霍长今先是一愣,随即反应过来,看着这位在朝堂上威仪日重、此刻却像个耍赖孩子般的女帝,真是哭笑不得,无奈地叹了口气:“陛下,我们才两日不见。”
萧祈立刻理直气壮地接道,眼神灼灼:“一日不见,如隔三秋。两日不见,便是六载!漫漫长夜,朕独守空房……孤枕难眠,这还不是重病?嗯?”
霍长今看着她这副“无理取闹”的模样,知道她是政务繁忙,压力太大,又兼思念自己,才这般作态。心中又是好笑又是心疼,终究还是软了下来,只能宠溺地纵容着她这小小的“任性”。她让萧祈靠在她肩上,自己则轻轻地为她梳理有些凌乱的发丝。
她一低首,正好瞥到了桌案上摊开的奏疏,顺势转移了话题,轻声问道:“在看什么,这般入神?”
萧祈见她不再追究“生病”之事,嘴角微微上扬,将奏疏往她那边推了推,语气恢复了平时的认真:“是程砚程大人的《策论》。”
霍长今对这位北齐朝的传奇女相有所耳闻:“就是那位开创女子科考之路的程相?”
“嗯。”萧祈点了点头,指尖轻轻点着奏疏上的文字,眉头微蹙,“程相虽为女子开辟了一条科举入仕路,但到了我北辰,这条路非但没有发扬光大,反而越走越窄。如今朝堂之上,女子为官者已有不少,但我想让更多有才之士站在这太极殿上,参与核心决策,所以便想再学习学习前人之路。”
霍长今看着萧祈眉宇间的倦色,心中疼惜,柔声道:“此事……任重而道远,要打破千百年的偏见,绝非一朝一夕之功,你已经做的很好了,莫要太辛苦。”
萧祈抬起头,望向霍长今,那双漂亮的眸子里瞬间褪去了帝王的忧思,重新染上了狡黠而炽热的光彩,她拉住霍长今的手,轻轻摩挲着,语气带着一丝撒娇:
“不辛苦。只要能名正言顺、风风光光地娶你,我做什么都不辛苦。”
她顿了顿,身子微微前倾,凑近霍长今的耳边,温热的气息拂过她的耳廓,声音压得低低的,带着无限的诱惑与期盼:
“如果……今日你能留下来,‘好好’陪陪我……我明日,一定会更有精神批阅奏章、颁布政令,把这条路,拓宽得更快一些……”

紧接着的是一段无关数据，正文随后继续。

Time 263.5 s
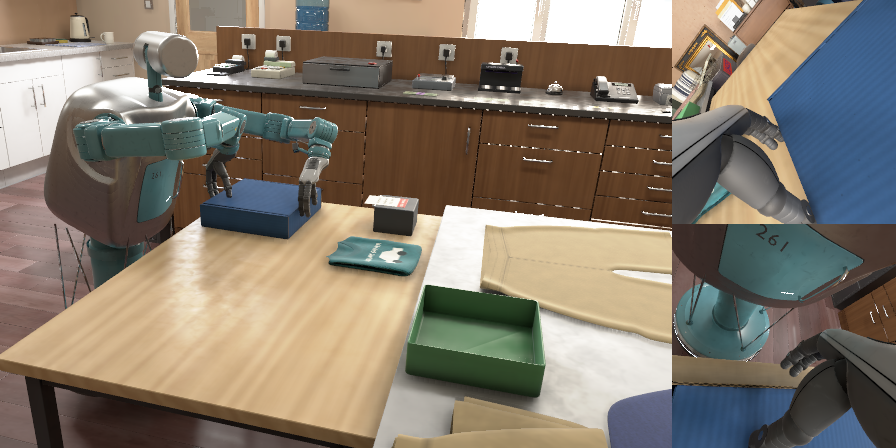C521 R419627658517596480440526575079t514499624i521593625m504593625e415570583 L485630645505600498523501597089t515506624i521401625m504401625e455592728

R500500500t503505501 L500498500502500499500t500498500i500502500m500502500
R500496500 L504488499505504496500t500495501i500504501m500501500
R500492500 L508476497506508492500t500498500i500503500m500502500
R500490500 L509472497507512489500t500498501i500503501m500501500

霍长今的耳根瞬间染上一抹绯红,看着眼前这位将家国大事与儿女私情如此“理直气壮”地捆绑在一起的帝王,心中竟然漾起一丝害羞。
萧祈这副样子,活像只求顺毛的猫咪,霍长今的嘴角悄然爬上一抹温柔的笑意,她凑近了些,轻轻的在萧祈唇上啄了一下,调侃道:“看来陛下这相思病……果真是病入膏肓了?”
萧祈挑了挑眉,没有回话,而是直接将霍长今推倒在龙椅上,用吻封缄了她所有试图发出的惊呼。

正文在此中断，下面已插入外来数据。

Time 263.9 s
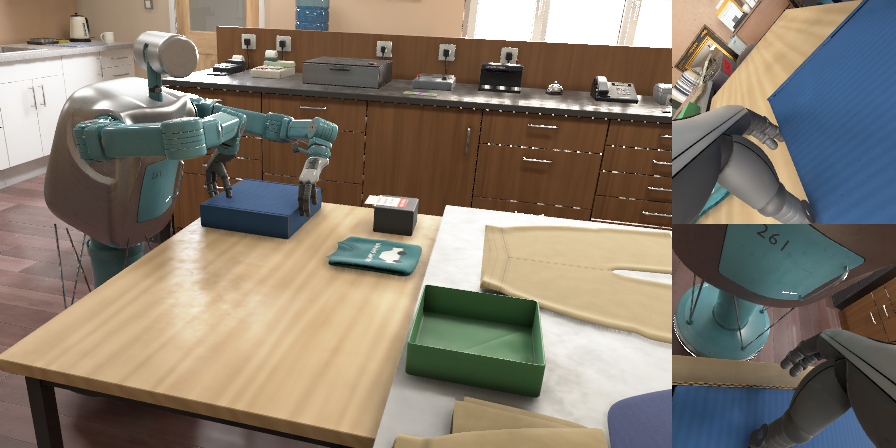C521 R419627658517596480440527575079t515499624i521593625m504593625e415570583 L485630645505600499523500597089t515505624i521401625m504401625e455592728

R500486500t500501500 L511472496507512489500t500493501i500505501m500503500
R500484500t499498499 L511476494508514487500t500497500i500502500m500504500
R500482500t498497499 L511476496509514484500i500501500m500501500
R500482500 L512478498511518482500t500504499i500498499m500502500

这个吻不同于以往的温柔试探,带着显而易见的急切与渴望。萧祈势必要将这两日分离的时光都弥补回来!
霍长今被这突如其来的制约逼的有点气息紊乱,但当她感受到萧祈环在她腰间的手臂微微收紧时,她选择闭上眼,顺应着这份炽热,慢慢调整呼吸并且努力地回应着这“久别”的爱。
空气中弥漫着淡淡的檀香与霍长今身上萦绕的清冽药香,此刻却仿佛被点燃、升温、发酵成令人迷醉的暧昧。
一吻结束,两人都有些气息不稳。萧祈的额头抵着霍长今的,眼中带着毫不掩饰的欲念。
“长今……”她低声唤着,声音沙哑,如同羽毛轻轻搔刮在心尖。
霍长今脸颊绯红,眼睫微颤,轻轻“嗯”了一声作为回应。
她并非不解世事,自然明白萧祈此刻的意图,只是……
她下意识地瞥了一眼那堆积如山的奏疏,“你的奏折……”
“明日再说。”萧祈打断她,语气带着一丝罕见的霸道,她伸手,指尖轻轻拂过霍长今因刚刚的亲吻而愈发红润的唇瓣,“此刻,我只想让夫人治疗我的‘相思疾’。”
说着,她不再给霍长今思考的机会,再次俯身吻了上去。这一次,她的吻细密地落下,从眉心到眼睫,从鼻梁到脸颊,最后流连在那敏感的耳垂与纤细的脖颈。霍长今只觉得一阵阵战栗酥酥麻麻地窜过脊椎,让她浑身发软。
“去……去寝殿……”霍长今喘息着,残存的理智让她觉得在这满是奏疏的御书房里实在过于……羞人。
萧祈低低一笑,从善如流地将她打横抱起。霍长今惊呼一声,下意识地环住她的脖颈。虽然霍长今身形高挑,但病体初愈,比往日清瘦不少,萧祈抱着她也不算吃力。
萧祈稳步走向内殿,将怀中人轻轻放在铺着蚕丝锦被的龙榻之上,承诺道:
“明日,我便下诏娶你。”
“好,我等你。”
定安二年,三月十四,一道由女帝萧祈亲笔所书的封后诏令,由宫中快马传遍北辰各州郡,张榜于城门集市,昭告天下。